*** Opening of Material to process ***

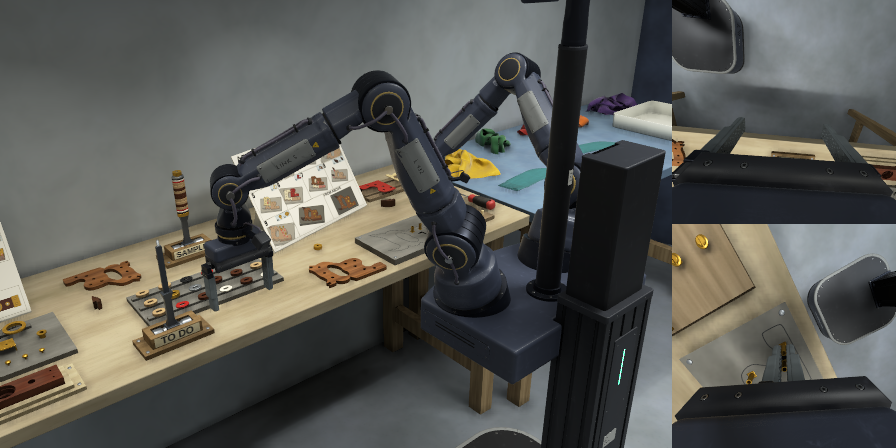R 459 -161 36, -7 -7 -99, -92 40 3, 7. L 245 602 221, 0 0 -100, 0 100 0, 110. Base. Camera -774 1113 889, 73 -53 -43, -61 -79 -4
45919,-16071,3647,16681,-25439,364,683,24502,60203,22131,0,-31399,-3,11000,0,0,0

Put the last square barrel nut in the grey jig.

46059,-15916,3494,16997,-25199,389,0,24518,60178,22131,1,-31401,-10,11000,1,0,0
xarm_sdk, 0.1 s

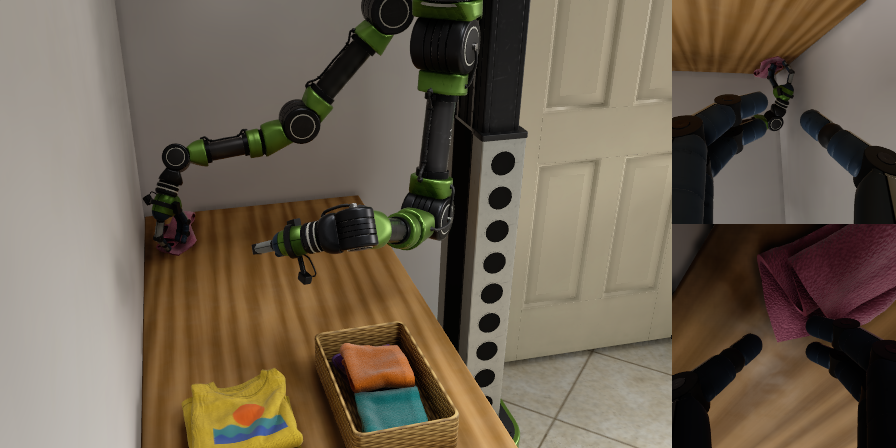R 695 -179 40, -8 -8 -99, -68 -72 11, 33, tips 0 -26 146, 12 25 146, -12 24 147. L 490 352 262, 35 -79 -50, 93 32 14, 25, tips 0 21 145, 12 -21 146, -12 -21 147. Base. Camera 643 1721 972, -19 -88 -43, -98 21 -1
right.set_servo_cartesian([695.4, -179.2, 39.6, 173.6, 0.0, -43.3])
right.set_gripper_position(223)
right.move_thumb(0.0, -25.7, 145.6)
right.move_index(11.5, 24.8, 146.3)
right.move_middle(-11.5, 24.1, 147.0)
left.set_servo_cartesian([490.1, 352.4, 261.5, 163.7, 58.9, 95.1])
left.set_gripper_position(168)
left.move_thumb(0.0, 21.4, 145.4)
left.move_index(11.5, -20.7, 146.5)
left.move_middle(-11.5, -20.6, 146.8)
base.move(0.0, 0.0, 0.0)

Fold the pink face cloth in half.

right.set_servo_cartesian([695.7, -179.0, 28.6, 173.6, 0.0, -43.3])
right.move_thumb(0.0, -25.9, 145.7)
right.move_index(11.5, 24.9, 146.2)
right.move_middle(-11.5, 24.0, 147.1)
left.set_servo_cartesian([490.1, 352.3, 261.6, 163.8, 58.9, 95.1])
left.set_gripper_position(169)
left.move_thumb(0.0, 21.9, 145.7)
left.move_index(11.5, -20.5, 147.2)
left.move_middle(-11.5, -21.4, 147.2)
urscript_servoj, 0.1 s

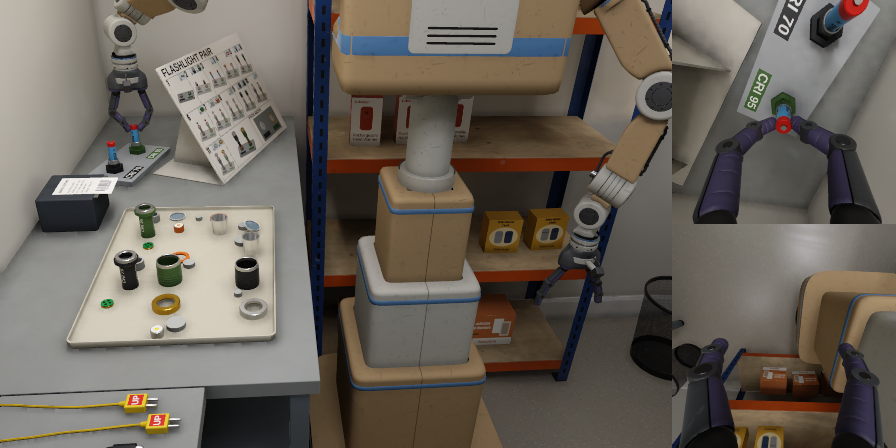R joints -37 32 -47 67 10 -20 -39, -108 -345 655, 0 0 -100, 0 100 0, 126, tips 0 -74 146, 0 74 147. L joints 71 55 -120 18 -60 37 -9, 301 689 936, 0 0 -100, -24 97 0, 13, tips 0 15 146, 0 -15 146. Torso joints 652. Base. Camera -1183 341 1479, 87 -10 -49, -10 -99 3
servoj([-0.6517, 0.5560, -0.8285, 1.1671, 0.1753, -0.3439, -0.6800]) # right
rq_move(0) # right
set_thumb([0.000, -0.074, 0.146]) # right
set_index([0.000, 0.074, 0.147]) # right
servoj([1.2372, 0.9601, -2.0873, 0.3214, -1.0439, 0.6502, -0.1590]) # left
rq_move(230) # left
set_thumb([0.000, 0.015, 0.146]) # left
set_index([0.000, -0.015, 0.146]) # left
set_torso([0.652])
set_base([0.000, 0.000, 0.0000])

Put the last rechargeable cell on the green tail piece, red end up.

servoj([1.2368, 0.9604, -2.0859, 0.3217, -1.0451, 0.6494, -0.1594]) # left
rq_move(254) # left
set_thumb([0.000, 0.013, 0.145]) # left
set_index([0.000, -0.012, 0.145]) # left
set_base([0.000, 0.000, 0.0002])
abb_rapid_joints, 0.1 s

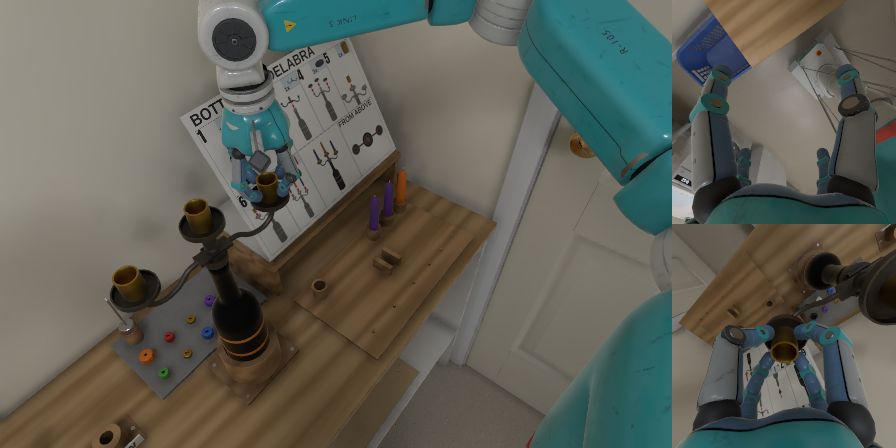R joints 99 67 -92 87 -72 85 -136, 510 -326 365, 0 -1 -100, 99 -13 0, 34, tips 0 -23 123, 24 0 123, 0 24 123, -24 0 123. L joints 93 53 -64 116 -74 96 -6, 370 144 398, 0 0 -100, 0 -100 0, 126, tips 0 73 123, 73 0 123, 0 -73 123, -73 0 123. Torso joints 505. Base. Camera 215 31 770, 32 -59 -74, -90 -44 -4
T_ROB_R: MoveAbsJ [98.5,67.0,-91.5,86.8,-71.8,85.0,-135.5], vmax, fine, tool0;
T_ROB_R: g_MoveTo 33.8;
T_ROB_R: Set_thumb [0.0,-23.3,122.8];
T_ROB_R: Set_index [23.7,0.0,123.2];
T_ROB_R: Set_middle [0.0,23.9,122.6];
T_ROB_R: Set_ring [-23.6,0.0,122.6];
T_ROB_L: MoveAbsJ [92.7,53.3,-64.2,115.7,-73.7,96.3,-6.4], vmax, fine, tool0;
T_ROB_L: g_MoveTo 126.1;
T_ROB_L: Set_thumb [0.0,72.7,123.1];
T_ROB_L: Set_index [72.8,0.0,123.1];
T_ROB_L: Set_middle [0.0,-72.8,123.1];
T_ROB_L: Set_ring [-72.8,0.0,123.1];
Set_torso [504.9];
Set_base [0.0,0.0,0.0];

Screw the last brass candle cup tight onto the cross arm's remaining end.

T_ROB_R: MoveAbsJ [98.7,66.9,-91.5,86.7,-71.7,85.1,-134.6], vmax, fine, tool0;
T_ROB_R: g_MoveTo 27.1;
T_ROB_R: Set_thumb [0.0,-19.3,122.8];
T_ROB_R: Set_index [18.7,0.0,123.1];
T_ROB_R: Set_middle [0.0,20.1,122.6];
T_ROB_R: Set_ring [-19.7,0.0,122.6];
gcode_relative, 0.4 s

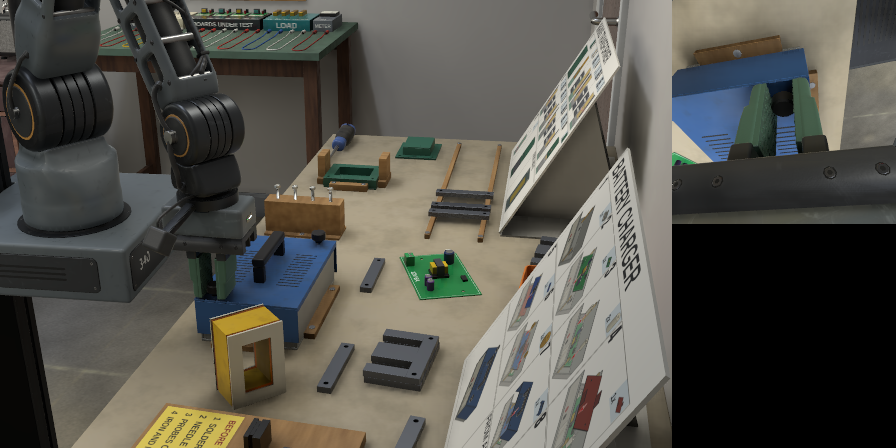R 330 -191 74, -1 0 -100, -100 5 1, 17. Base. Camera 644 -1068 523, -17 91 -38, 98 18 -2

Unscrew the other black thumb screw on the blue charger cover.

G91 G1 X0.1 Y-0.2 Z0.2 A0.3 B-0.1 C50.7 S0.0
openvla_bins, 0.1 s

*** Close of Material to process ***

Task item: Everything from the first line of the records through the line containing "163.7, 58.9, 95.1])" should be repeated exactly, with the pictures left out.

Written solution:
R 459 -161 36, -7 -7 -99, -92 40 3, 7. L 245 602 221, 0 0 -100, 0 100 0, 110. Base. Camera -774 1113 889, 73 -53 -43, -61 -79 -4
45919,-16071,3647,16681,-25439,364,683,24502,60203,22131,0,-31399,-3,11000,0,0,0

Put the last square barrel nut in the grey jig.

46059,-15916,3494,16997,-25199,389,0,24518,60178,22131,1,-31401,-10,11000,1,0,0
xarm_sdk, 0.1 s

R 695 -179 40, -8 -8 -99, -68 -72 11, 33, tips 0 -26 146, 12 25 146, -12 24 147. L 490 352 262, 35 -79 -50, 93 32 14, 25, tips 0 21 145, 12 -21 146, -12 -21 147. Base. Camera 643 1721 972, -19 -88 -43, -98 21 -1
right.set_servo_cartesian([695.4, -179.2, 39.6, 173.6, 0.0, -43.3])
right.set_gripper_position(223)
right.move_thumb(0.0, -25.7, 145.6)
right.move_index(11.5, 24.8, 146.3)
right.move_middle(-11.5, 24.1, 147.0)
left.set_servo_cartesian([490.1, 352.4, 261.5, 163.7, 58.9, 95.1])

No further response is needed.